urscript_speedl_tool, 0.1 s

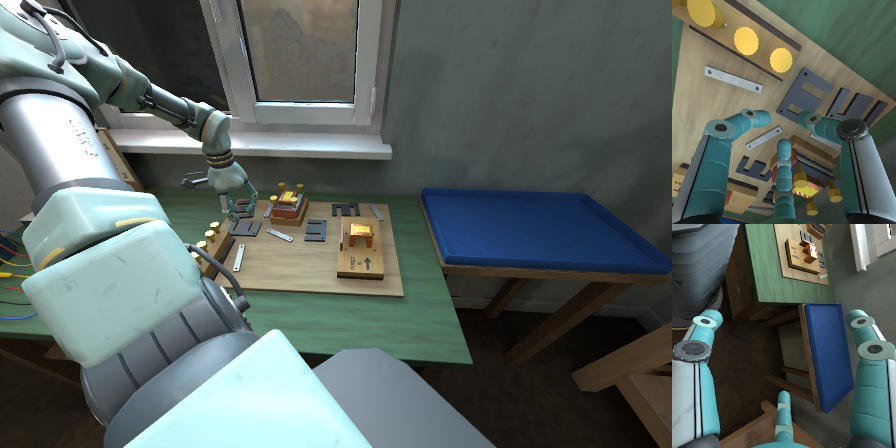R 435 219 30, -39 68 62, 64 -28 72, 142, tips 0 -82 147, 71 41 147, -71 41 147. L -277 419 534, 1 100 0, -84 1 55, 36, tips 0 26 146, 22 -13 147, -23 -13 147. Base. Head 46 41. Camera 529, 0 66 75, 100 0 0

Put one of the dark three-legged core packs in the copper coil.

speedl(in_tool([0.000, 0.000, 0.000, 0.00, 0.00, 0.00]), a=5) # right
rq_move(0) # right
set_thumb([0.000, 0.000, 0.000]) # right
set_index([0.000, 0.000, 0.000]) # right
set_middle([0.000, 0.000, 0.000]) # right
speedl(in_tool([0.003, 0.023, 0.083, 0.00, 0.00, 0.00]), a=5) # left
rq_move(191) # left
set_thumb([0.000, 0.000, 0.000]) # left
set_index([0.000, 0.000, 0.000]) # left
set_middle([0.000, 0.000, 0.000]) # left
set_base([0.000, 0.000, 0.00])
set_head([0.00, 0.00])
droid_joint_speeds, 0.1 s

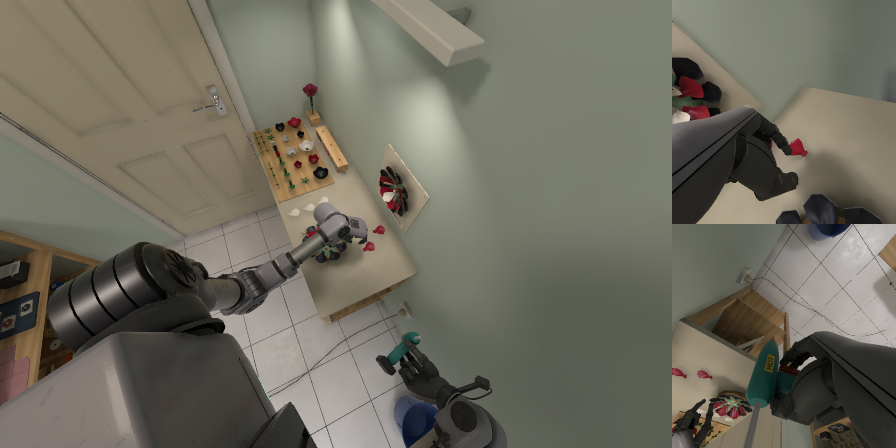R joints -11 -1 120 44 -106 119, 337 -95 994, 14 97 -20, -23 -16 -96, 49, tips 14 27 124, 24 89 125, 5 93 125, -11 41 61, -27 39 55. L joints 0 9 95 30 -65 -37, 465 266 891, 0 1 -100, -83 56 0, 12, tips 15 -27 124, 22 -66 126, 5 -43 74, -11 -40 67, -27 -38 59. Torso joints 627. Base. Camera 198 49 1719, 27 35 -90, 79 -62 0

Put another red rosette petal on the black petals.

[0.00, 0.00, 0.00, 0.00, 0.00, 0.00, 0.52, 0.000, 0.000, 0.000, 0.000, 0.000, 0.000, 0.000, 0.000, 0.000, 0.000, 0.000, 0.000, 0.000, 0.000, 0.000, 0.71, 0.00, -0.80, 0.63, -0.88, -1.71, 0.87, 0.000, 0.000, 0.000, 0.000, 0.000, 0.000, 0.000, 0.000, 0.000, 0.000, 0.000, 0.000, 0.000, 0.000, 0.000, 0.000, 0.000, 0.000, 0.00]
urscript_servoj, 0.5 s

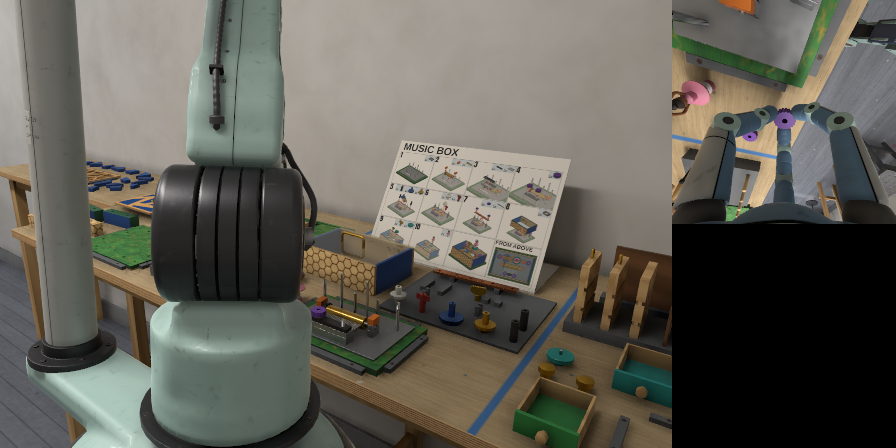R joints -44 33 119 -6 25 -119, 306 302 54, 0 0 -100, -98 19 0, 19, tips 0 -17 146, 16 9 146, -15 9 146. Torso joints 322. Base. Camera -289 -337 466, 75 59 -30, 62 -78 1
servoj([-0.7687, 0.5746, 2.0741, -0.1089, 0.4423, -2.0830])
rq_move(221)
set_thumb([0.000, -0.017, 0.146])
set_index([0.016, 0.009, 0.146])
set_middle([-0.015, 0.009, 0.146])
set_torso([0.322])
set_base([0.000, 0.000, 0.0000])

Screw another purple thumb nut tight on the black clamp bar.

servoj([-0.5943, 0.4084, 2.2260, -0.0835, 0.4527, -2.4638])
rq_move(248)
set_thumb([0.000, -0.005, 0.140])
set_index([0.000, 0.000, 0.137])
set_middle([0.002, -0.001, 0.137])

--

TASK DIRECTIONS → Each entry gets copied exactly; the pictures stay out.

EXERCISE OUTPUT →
urscript_speedl_tool, 0.1 s

R 435 219 30, -39 68 62, 64 -28 72, 142, tips 0 -82 147, 71 41 147, -71 41 147. L -277 419 534, 1 100 0, -84 1 55, 36, tips 0 26 146, 22 -13 147, -23 -13 147. Base. Head 46 41. Camera 529, 0 66 75, 100 0 0

Put one of the dark three-legged core packs in the copper coil.

speedl(in_tool([0.000, 0.000, 0.000, 0.00, 0.00, 0.00]), a=5) # right
rq_move(0) # right
set_thumb([0.000, 0.000, 0.000]) # right
set_index([0.000, 0.000, 0.000]) # right
set_middle([0.000, 0.000, 0.000]) # right
speedl(in_tool([0.003, 0.023, 0.083, 0.00, 0.00, 0.00]), a=5) # left
rq_move(191) # left
set_thumb([0.000, 0.000, 0.000]) # left
set_index([0.000, 0.000, 0.000]) # left
set_middle([0.000, 0.000, 0.000]) # left
set_base([0.000, 0.000, 0.00])
set_head([0.00, 0.00])
droid_joint_speeds, 0.1 s

R joints -11 -1 120 44 -106 119, 337 -95 994, 14 97 -20, -23 -16 -96, 49, tips 14 27 124, 24 89 125, 5 93 125, -11 41 61, -27 39 55. L joints 0 9 95 30 -65 -37, 465 266 891, 0 1 -100, -83 56 0, 12, tips 15 -27 124, 22 -66 126, 5 -43 74, -11 -40 67, -27 -38 59. Torso joints 627. Base. Camera 198 49 1719, 27 35 -90, 79 -62 0

Put another red rosette petal on the black petals.

[0.00, 0.00, 0.00, 0.00, 0.00, 0.00, 0.52, 0.000, 0.000, 0.000, 0.000, 0.000, 0.000, 0.000, 0.000, 0.000, 0.000, 0.000, 0.000, 0.000, 0.000, 0.000, 0.71, 0.00, -0.80, 0.63, -0.88, -1.71, 0.87, 0.000, 0.000, 0.000, 0.000, 0.000, 0.000, 0.000, 0.000, 0.000, 0.000, 0.000, 0.000, 0.000, 0.000, 0.000, 0.000, 0.000, 0.000, 0.00]
urscript_servoj, 0.5 s

R joints -44 33 119 -6 25 -119, 306 302 54, 0 0 -100, -98 19 0, 19, tips 0 -17 146, 16 9 146, -15 9 146. Torso joints 322. Base. Camera -289 -337 466, 75 59 -30, 62 -78 1
servoj([-0.7687, 0.5746, 2.0741, -0.1089, 0.4423, -2.0830])
rq_move(221)
set_thumb([0.000, -0.017, 0.146])
set_index([0.016, 0.009, 0.146])
set_middle([-0.015, 0.009, 0.146])
set_torso([0.322])
set_base([0.000, 0.000, 0.0000])

Screw another purple thumb nut tight on the black clamp bar.

servoj([-0.5943, 0.4084, 2.2260, -0.0835, 0.4527, -2.4638])
rq_move(248)
set_thumb([0.000, -0.005, 0.140])
set_index([0.000, 0.000, 0.137])
set_middle([0.002, -0.001, 0.137])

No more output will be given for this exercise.